To ensure that ENA Express can operate effectively, update the settings for your Linux instance as follows.

  • If your instance uses jumbo frames, run the following command to set your maximum transmission unit (MTU) to 8900.

    [ec2-user ~]$ sudo ip link set dev eth0 mtu 8900
  • Increase the receiver (Rx) ring size, as follows:

    [ec2-user ~]$ ethtool -G device rx 8192
  • To maximize ENA Express bandwidth, configure your TCP queue limits as follows:

    1. Set the TCP small queue limit to 1MB or higher. This increases the amount of data that's queued for transmission on a socket.

      sudo sh -c 'echo 1048576 > /proc/sys/net/ipv4/tcp_limit_output_bytes'
    2. Disable byte queue limits on the eth device if they're enabled for your Linux distribution. This increases data queued for transmission for the device queue.

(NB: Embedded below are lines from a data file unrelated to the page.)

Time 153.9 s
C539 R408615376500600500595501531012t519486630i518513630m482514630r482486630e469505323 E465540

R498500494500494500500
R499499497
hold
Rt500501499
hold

      sudo sh -c 'for txq in /sys/class/net/eth0/queues/tx-*; do echo max > ${txq}/byte_queue_limits/limit_min; done'
      Note

      The ENA driver for the Amazon Linux distribution disables byte queue limits by default.

Tune performance for ENA Express settings on Linux instances

To check your Linux instance configuration for optimal ENA Express performance, you can run the following script that's available on the Amazon GitHub repository:

https://github.com/amzn/amzn-ec2-ena-utilities/blob/main/ena-express/check-ena-express-settings.sh

The script runs a series of tests and suggests both recommended and required configuration changes.